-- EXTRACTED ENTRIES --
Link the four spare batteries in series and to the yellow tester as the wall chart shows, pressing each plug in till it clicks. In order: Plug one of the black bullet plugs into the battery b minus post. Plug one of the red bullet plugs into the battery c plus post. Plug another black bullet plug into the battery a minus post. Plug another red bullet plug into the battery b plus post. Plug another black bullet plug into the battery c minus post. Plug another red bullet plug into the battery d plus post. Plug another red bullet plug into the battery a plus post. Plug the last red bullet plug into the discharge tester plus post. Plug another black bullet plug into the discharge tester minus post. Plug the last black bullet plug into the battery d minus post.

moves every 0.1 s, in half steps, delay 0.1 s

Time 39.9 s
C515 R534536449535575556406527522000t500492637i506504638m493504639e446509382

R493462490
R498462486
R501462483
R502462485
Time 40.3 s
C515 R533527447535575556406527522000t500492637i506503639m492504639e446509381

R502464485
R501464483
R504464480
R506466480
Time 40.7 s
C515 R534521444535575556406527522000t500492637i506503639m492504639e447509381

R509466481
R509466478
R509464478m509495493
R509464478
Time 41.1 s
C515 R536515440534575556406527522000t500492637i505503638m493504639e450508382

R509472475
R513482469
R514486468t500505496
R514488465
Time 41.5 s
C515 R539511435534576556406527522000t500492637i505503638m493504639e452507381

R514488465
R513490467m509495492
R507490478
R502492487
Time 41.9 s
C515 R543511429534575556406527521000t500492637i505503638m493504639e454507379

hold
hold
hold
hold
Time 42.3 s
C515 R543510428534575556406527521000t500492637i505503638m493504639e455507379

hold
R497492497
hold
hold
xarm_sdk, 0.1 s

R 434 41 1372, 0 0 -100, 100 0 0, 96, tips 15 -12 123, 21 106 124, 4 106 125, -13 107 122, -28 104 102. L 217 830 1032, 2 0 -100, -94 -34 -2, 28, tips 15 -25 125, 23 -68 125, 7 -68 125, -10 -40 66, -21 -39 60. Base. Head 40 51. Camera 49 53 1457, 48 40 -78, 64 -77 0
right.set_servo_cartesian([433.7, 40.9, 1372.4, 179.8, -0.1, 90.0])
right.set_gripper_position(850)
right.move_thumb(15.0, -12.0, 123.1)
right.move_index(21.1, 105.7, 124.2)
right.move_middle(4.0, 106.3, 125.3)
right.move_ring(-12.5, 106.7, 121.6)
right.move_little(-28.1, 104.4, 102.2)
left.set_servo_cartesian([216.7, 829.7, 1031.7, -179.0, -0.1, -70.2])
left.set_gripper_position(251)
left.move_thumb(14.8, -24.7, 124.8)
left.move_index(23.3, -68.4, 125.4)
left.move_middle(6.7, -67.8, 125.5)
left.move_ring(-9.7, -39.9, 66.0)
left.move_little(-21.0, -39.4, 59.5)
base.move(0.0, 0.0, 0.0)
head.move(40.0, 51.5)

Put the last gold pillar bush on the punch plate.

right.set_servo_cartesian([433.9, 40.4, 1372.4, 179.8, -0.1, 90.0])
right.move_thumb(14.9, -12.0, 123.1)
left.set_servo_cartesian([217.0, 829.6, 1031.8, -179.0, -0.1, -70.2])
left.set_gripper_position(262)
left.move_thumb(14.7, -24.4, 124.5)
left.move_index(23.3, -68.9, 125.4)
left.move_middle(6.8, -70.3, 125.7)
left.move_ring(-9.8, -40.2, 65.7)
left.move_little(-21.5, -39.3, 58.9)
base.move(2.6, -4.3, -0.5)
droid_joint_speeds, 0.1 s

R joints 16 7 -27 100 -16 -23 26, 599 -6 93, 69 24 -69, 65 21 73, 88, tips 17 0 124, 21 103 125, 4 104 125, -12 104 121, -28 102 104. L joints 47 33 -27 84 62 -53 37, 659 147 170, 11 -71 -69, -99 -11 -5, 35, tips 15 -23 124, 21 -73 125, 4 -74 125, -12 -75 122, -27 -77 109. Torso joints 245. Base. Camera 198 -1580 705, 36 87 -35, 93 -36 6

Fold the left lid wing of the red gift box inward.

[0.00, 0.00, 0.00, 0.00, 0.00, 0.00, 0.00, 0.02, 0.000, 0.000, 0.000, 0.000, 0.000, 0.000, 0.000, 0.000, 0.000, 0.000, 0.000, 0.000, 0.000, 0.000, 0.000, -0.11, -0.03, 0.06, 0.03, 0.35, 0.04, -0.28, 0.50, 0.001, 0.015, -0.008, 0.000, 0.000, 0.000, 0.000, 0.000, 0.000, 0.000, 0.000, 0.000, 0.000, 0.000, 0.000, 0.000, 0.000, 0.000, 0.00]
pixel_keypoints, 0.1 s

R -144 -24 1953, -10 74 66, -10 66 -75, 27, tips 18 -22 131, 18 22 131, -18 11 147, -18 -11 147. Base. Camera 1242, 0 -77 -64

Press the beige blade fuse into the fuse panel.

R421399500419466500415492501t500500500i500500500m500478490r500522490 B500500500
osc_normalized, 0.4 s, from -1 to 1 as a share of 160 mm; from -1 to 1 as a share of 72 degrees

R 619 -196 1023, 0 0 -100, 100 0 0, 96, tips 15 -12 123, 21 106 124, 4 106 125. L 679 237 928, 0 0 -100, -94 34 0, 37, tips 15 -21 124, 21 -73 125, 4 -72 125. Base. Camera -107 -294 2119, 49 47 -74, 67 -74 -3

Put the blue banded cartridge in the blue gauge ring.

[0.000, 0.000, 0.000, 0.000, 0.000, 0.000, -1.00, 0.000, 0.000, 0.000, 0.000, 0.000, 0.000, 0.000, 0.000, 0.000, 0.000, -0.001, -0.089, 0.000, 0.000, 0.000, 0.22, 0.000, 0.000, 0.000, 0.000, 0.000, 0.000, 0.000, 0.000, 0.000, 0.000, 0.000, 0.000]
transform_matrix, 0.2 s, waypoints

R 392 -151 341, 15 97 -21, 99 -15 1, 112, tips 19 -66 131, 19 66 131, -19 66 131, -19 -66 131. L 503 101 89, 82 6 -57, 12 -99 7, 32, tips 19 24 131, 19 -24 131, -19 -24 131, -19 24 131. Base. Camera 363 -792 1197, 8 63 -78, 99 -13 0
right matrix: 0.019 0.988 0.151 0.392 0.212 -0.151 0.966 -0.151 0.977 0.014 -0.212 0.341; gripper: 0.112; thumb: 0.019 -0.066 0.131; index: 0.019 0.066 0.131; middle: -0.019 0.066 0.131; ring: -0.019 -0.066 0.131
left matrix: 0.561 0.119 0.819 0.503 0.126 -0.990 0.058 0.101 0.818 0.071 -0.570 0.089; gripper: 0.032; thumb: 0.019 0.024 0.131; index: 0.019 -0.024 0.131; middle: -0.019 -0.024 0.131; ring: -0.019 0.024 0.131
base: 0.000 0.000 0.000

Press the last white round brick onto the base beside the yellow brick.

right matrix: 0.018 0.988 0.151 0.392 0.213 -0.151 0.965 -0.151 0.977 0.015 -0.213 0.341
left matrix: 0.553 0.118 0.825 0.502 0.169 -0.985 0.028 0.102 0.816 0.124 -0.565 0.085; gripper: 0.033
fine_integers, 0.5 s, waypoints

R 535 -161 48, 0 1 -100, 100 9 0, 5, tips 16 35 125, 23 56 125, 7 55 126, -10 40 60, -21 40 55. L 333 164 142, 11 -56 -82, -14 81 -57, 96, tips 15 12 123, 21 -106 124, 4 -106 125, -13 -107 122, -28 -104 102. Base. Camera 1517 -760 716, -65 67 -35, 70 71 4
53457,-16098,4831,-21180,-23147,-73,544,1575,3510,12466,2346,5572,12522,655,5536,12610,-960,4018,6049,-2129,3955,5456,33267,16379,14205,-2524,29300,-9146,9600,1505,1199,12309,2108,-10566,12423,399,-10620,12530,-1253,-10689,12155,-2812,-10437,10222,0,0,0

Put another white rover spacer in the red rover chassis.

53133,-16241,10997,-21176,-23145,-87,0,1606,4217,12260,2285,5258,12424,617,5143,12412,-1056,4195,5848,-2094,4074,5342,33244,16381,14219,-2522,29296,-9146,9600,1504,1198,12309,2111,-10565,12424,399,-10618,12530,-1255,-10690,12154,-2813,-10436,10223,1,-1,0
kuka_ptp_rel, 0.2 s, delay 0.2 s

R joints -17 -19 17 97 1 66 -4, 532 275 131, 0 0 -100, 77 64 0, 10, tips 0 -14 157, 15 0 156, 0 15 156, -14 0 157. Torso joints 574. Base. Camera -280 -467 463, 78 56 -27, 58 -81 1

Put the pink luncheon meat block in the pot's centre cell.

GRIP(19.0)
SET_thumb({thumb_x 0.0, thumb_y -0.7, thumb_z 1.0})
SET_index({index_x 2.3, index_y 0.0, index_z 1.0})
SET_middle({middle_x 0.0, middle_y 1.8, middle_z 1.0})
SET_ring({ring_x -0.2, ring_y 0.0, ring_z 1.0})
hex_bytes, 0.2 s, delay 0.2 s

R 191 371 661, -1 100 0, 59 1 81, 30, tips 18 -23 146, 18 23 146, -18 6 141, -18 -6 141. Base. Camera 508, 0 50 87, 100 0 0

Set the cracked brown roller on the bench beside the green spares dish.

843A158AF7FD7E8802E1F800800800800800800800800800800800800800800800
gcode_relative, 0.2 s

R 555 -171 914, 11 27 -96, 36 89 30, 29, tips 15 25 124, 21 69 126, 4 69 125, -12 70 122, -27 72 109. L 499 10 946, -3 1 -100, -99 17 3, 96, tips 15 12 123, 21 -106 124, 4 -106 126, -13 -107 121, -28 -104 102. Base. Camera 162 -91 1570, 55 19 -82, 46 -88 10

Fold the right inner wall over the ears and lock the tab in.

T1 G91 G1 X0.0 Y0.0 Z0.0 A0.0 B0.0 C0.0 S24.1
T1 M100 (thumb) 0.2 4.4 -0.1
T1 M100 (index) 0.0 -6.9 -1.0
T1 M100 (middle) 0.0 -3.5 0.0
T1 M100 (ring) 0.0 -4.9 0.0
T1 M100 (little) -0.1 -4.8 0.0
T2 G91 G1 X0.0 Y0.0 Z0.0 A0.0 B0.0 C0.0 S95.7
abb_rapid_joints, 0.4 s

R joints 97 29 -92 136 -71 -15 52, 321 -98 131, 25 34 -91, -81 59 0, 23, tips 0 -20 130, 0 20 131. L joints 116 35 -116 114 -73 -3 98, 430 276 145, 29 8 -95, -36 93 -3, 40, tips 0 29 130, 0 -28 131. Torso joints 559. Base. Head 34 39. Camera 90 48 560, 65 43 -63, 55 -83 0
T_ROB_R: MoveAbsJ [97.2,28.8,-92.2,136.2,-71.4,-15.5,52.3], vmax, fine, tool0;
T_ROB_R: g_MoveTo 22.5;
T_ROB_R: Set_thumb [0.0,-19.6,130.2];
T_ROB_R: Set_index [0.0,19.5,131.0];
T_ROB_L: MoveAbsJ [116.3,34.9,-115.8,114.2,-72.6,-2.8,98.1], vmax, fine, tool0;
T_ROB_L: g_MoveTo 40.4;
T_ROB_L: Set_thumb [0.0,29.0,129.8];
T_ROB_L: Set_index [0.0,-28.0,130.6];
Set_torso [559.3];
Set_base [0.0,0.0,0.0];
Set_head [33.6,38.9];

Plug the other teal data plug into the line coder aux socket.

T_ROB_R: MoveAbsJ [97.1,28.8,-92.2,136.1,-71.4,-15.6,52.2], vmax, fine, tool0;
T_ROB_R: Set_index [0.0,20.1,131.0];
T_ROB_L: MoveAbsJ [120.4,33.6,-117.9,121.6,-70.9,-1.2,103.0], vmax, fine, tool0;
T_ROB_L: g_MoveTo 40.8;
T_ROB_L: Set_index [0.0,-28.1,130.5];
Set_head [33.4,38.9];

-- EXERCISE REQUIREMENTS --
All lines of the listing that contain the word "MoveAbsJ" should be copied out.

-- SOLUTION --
T_ROB_R: MoveAbsJ [97.2,28.8,-92.2,136.2,-71.4,-15.5,52.3], vmax, fine, tool0;
T_ROB_L: MoveAbsJ [116.3,34.9,-115.8,114.2,-72.6,-2.8,98.1], vmax, fine, tool0;
T_ROB_R: MoveAbsJ [97.1,28.8,-92.2,136.1,-71.4,-15.6,52.2], vmax, fine, tool0;
T_ROB_L: MoveAbsJ [120.4,33.6,-117.9,121.6,-70.9,-1.2,103.0], vmax, fine, tool0;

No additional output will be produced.